Sunday 9 August 2020

Simple Tables From JSON Data With JQ and Column

My current role is more of a DevOps role and I’m spending more time than usual monitoring and administrating various services, such as the GitLab instance we use for source control, build pipelines, issue management, etc. While the GitLab UI is very useful for certain kinds of tasks the rich RESTful API allows you to easily build your own custom tools to to monitor, analyse, and investigate the things you’re particularly interested in.
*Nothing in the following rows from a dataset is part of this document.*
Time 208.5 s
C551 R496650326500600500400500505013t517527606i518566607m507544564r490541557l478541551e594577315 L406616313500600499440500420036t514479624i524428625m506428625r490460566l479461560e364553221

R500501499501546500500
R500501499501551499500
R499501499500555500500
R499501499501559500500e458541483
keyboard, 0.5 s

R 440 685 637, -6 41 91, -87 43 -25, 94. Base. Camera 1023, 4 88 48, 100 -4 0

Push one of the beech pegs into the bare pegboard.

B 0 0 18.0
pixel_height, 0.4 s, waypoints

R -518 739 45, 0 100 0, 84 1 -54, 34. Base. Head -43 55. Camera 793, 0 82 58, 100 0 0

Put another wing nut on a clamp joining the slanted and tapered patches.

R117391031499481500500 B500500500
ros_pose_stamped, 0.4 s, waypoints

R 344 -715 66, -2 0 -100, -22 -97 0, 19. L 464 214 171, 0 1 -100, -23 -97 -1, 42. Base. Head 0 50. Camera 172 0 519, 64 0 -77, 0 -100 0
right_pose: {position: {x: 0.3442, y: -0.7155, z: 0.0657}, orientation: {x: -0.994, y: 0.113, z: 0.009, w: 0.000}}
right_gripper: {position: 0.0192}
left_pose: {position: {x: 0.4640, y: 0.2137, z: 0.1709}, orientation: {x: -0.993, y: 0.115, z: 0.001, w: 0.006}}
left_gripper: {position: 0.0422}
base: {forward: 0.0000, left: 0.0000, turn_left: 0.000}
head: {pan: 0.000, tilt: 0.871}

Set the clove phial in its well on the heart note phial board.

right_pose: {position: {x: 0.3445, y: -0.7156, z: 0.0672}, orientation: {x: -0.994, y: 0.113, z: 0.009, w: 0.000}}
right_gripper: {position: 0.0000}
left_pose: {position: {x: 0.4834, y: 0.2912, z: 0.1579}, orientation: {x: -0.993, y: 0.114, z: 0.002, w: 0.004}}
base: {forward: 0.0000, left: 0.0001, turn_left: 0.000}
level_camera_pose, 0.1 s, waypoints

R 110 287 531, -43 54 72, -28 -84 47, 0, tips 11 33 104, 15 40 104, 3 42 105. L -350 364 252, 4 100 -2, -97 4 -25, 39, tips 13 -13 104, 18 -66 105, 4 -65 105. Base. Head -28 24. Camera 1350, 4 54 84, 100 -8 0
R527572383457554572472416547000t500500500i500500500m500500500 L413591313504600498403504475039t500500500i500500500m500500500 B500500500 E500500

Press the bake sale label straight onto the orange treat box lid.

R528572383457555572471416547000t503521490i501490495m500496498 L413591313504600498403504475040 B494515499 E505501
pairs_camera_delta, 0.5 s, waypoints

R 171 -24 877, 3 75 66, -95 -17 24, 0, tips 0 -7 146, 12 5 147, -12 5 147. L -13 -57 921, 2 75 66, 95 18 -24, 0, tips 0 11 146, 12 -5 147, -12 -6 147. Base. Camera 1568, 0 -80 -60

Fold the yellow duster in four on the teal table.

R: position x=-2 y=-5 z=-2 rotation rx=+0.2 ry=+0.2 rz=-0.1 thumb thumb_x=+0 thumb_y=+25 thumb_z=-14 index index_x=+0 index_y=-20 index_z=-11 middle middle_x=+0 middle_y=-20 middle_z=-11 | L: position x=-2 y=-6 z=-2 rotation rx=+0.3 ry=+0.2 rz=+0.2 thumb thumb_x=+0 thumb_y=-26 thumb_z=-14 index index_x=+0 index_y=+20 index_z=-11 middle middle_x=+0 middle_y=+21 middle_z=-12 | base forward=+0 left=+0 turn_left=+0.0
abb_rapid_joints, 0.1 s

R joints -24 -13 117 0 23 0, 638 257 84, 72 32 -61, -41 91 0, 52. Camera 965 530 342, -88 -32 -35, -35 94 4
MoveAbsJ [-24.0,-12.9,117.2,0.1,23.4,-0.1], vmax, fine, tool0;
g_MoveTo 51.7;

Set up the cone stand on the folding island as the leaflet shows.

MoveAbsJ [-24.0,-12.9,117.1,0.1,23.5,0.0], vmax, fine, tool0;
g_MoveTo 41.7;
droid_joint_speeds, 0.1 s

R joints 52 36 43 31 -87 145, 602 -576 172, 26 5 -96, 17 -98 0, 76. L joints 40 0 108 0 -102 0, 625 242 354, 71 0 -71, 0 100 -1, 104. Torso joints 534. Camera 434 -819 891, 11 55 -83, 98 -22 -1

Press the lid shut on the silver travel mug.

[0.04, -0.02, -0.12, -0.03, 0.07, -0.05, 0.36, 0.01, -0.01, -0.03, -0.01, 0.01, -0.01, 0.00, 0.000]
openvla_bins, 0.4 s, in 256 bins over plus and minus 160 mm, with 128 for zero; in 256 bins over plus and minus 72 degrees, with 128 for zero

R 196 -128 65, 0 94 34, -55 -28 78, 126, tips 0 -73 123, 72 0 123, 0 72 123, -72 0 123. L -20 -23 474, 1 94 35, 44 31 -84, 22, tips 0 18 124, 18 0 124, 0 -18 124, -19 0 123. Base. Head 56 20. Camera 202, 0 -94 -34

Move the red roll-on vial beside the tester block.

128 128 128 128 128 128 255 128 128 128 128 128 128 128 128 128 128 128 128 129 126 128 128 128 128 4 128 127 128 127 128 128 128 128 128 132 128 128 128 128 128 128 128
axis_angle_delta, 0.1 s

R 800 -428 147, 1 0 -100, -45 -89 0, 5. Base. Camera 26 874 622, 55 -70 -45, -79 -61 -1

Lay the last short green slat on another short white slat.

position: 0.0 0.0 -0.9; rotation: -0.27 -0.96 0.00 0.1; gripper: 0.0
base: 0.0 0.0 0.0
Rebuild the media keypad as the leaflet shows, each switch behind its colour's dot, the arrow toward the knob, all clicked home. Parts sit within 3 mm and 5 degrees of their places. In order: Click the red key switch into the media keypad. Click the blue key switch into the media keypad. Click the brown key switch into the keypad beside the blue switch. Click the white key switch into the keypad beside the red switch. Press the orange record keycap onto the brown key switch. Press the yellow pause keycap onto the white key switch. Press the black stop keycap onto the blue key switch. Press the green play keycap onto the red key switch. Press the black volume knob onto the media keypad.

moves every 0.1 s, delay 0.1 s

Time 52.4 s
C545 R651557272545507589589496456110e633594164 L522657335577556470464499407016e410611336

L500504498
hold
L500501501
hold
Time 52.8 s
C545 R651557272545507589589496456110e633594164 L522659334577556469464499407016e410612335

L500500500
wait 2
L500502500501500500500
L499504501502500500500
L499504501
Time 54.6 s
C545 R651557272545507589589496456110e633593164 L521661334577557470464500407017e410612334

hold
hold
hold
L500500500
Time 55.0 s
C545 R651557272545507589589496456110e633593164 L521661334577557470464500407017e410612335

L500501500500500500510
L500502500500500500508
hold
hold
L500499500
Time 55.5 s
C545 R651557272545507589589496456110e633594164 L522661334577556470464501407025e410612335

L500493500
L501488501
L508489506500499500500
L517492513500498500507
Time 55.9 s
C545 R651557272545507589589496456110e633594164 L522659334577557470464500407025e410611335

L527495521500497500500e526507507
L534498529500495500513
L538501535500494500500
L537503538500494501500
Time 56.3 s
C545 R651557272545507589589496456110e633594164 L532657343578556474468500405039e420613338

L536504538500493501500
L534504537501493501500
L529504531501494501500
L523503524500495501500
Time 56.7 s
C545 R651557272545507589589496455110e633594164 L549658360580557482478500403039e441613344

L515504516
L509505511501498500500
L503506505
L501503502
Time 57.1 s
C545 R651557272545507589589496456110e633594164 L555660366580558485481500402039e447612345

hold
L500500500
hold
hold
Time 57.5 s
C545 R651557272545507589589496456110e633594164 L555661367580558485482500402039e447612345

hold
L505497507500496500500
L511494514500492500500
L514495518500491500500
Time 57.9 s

For example one of the first views I wanted was an alphabetical list of all runners with their current status so that I could quickly see if any had gone AWOL during the night. The alphabetical sorting requirement is not something the standard UI view provides hence I needed to use the REST API or hope that someone had already done something similar first.

GitLab Clients

I quickly found two candidates: python-gitlab and go-gitlab-client which looked promising but they only really wrap the API – I’d still need to do some heavy lifting myself and understand what the GitLab API does. Given how simple the examples were, even with curl, it felt like I wasn’t really saving myself anything at this point, e.g.

curl --header "PRIVATE-TOKEN: $token" "https://gitlab.example.com/api/v4/runners"

So I decided to go with a wrapper script [1] approach instead and find a way to prettify the JSON output so that the script encapsulated a shell one-liner that would request the data and format the output in a simple table. Here is the kind of JSON the GitLab API would return for the list of runners:

[
  {
   "id": 6,
   "status": "online"
   . . .
  }
,
  {
   "id": 8,
   "status": "offline"
   . . .
  }
]

JQ – The JSON Tool

I’d come across the excellent JQ tool for querying JSON payloads many years ago so that was my first thought for at least simplifying the JSON payloads to the fields I was interested in. However on further reading I found it could do some simple formatting too. At first I thought the compact output using the –c option was what I needed (perhaps along with some tr magic to strip the punctuation), e.g.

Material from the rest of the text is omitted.